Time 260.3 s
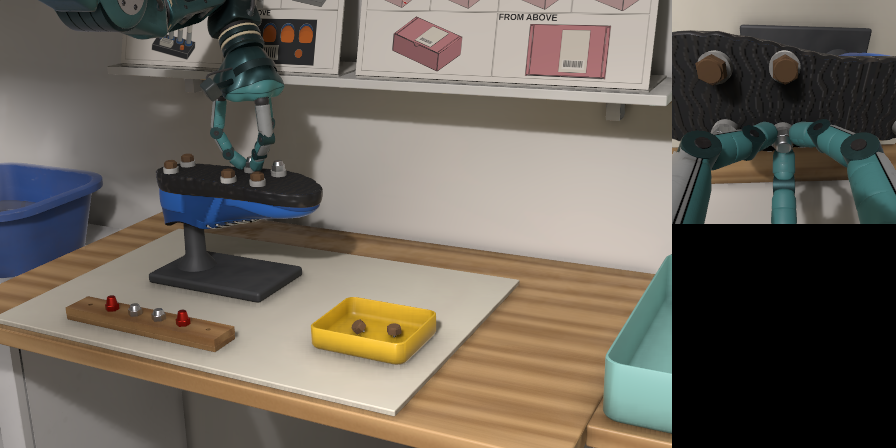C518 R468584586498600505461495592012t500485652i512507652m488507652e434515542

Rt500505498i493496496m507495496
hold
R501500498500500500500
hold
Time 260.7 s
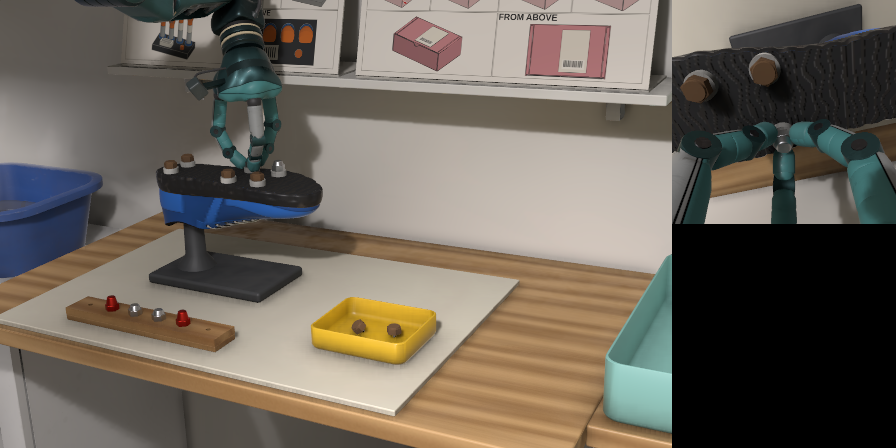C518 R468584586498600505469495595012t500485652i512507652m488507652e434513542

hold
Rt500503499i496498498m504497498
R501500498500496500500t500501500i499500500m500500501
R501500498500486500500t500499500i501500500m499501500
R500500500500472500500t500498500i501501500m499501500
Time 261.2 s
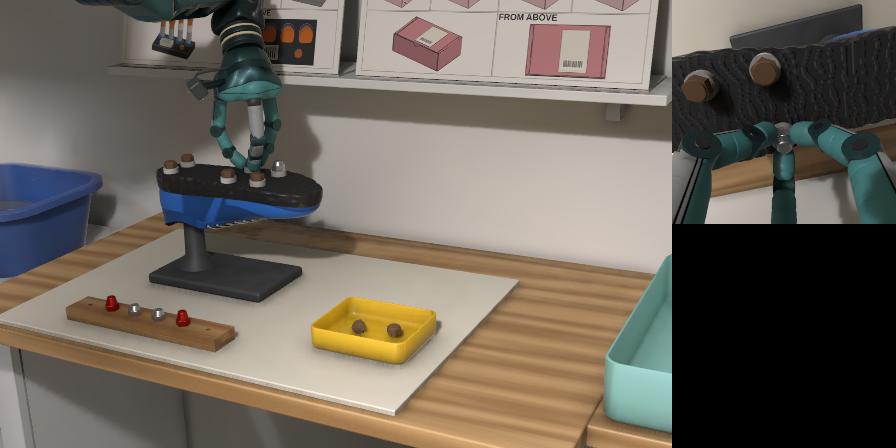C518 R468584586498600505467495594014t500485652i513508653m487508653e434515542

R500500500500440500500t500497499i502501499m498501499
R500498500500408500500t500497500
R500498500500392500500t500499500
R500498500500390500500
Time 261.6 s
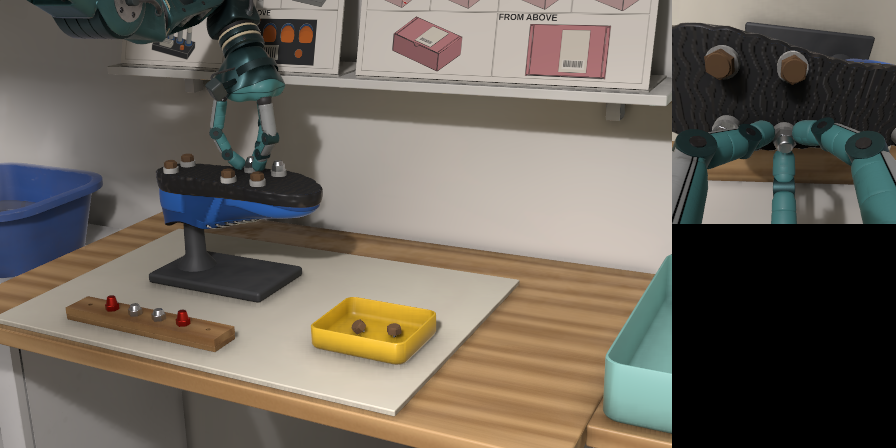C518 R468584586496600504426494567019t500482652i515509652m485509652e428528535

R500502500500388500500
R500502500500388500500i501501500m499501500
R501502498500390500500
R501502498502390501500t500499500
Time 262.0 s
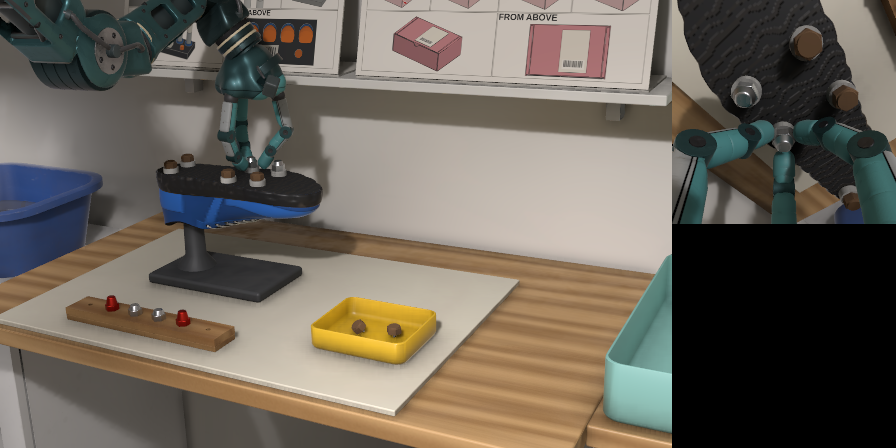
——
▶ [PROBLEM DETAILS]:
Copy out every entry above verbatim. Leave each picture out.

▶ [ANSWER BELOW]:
Time 260.3 s
C518 R468584586498600505461495592012t500485652i512507652m488507652e434515542

Rt500505498i493496496m507495496
hold
R501500498500500500500
hold
Time 260.7 s
C518 R468584586498600505469495595012t500485652i512507652m488507652e434513542

hold
Rt500503499i496498498m504497498
R501500498500496500500t500501500i499500500m500500501
R501500498500486500500t500499500i501500500m499501500
R500500500500472500500t500498500i501501500m499501500
Time 261.2 s
C518 R468584586498600505467495594014t500485652i513508653m487508653e434515542

R500500500500440500500t500497499i502501499m498501499
R500498500500408500500t500497500
R500498500500392500500t500499500
R500498500500390500500
Time 261.6 s
C518 R468584586496600504426494567019t500482652i515509652m485509652e428528535

R500502500500388500500
R500502500500388500500i501501500m499501500
R501502498500390500500
R501502498502390501500t500499500
Time 262.0 s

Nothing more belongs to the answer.